There was, however, a tendency for central Government to look at business rates as a "milch cow", and there may be mileage, after the elections, in lobbying to see whether there was any chance of reductions. "But I'm not hopeful."

On rents, the council had a duty to treat its property portfolio on a "commercial basis". But the spread of chain stores at the expense of small, individual shops was a problem, both nationally and in York, he acknowledged.

"I will undertake, should I get returned at the election and still be in the same job, to take a separate look at the property portfolio and what kinds of rents we are looking at," he said. "But we can't make any promises."

Labour
IT IS important to maintain a range and diversity of shops in York, says Labour leader Dave Merritt. "That is part of the character and attractiveness of the city."

But again, he stressed, the council had a duty to its tax payers to obtain a commercial rent from its properties.

Businesses moving into streets such as Shambles had to judge whether they could make a go of things.
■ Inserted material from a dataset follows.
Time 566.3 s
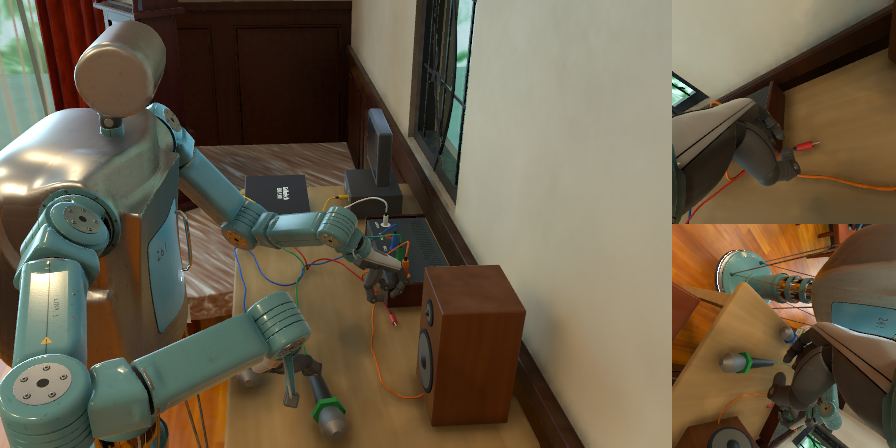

"We cannot take responsibility for independent businesses' own decisions," he said.

The council could, however, do what it could to try to attract quirky independent shops to set up in less well-known city centre streets, such as the Spanish quarter, Swinegate and Gillygate, he said. And it could talk to city centre businesses to ensure that while rents were commercial, they were not over-heated.

Conservatives
THE council was committed by national Best Value policy to getting as much income from its properties as possible, said John Galvin, the Conservative agent for York. But such outside pressures not withstanding, he would have thought local authorities were "perfectly entitled" to set their own levels of rent for their own properties, he said.

If it was true that there was a high turnover of businesses in Shambles or streets like it, the council should try to find out why, he said. "There needs to be real dialogue with local businesses."

It would be too easy to say just slash rents. "But we cannot afford to have business opening and closing, opening and closing," he said. "We have to address that."

Greens
THE level of business rates and rents in city centre streets such as Stonegate are as high as anywhere in the country, said Green candidate for Fishergate Dave Taylor, which is an "utterly ridiculous" situation.

The council may not be able to do anything directly about high business rates, he said - but it could and should lobby central Government for a reduction.

On rents, the council had a policy of trying to "sweat its assets" - ie milk all the rent it could out of them. The possibility of subsidised rents for certain kinds of small business should be explored, he said.

York was famed for the unique quality of its small local shops, and that had to be maintained. "The discerning tourist wants to come to a city where everything is not the same as everywhere else," he said.